1. Jiangxi Key Laboratory of Surface Engineering, Jiangxi Science and Technology Normal University, Nanchang 330038, China;

2. National Defense Key Discipline Laboratory of Light Alloy Processing Science and Technology, Nanchang Hangkong University, Nanchang 330063, China

Received 19 November 2016; accepted 24 April 2017

Key words: high-strength TA18 tube; geometrical parameters; forming quality; finite element simulation; numerical control bending

1 Introduction

High-strength TA18 titanium alloy tube (HS-TA18 tube) has attracted increasing applications in hydraumatic, fuel tubing systems for advanced aircraft and spacecraft due to its advantages of high specific strength, excellent corrosion resistance and fatigue resistance, and good welding performance [1]. Among various tube bending methods such as stretch bending, roll bending, compress bending and push bending, the numerical control (NC) bending is the unique one to incrementally obtain the HS-TA18 bent tubes due to high precision, high efficiency, low consumption and automation advantages [2]. However, the NC bending is a complex physical process with multi-die constraints and multi-factor coupling, as shown in Fig. 1. During NC bending process, the unequal stress and strain distributions of the tube lead to wall thinning/thickening and cross section deformation. Many different tube sizes, bending angles and radii of bent tubes have been used in various fields for different requirements, and the wall thinning/thickening and cross section deformation vary with different tube sizes, bending angles and radii of bent tubes. Thus, in order to obtain the common knowledge of multi-index limited bending deformation behaviors of HS-TA18 tube under different bending angles/radii and tube sizes, it is necessary to study the laws of wall thinning/thickening and cross section deformation with geometrical parameters change.

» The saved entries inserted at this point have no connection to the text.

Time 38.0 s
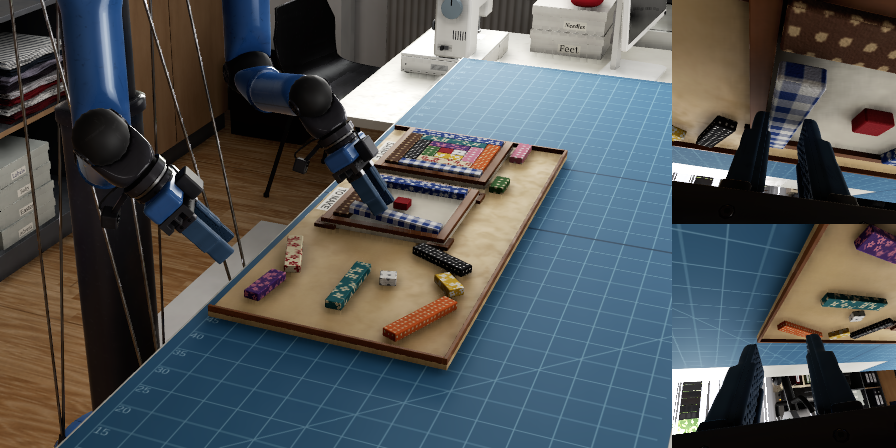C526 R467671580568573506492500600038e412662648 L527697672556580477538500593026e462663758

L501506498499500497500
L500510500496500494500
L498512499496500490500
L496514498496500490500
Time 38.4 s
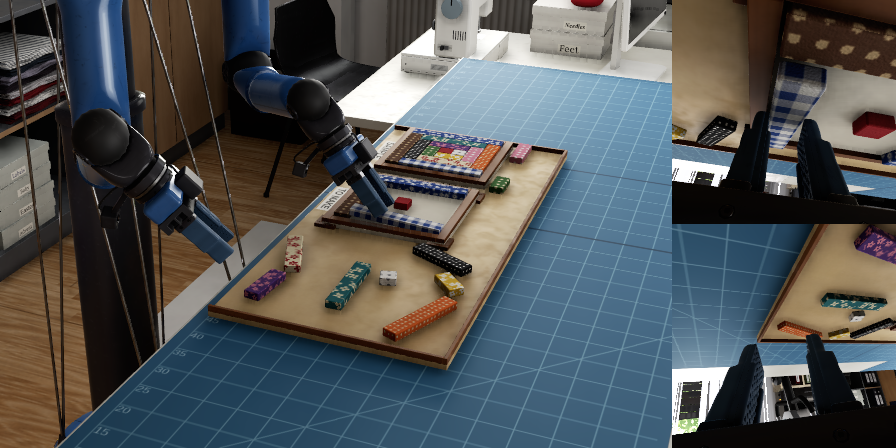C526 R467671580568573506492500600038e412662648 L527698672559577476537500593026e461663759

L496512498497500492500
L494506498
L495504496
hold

In recent years, many scholars have studied the deformation behaviors of different kinds of tubular materials on various bending process by analytical, experimental and finite element (FE) simulation methods. While, most of them focus on a single bending defect for specific tube diameter and wall thickness. The bending deformation behaviors of different tube sizes considering multi-defects are less studied. In literatures [3-6], the analytical formulae to predict wall thickness variation and cross section distortion of circular tubes in bending process based on plastic deformation theory were derived. LIU et al [7] deduced an analytical formula of collapsing deformation of thin-walled rectangular tube during rotary draw bending process based on the theory of plate and shell. MENTELLA and STRANO [8] presented the relationship between geometrical parameters of tube and cross section distortion in rotary draw bending. The analytical models of thin-walled tube bending in terms of stress/strain distributions, wrinkling tendency, wall thinning degree and cross section distortion degree according to the geometrical characteristic of rotary draw bending and plastic deformation theory were deduced by LI et al [9]. Although the friction contact conditions cannot be considered in the theoretical model, it can built the intrinsic relationship between bending deformation behaviors and geometrical parameters of tube.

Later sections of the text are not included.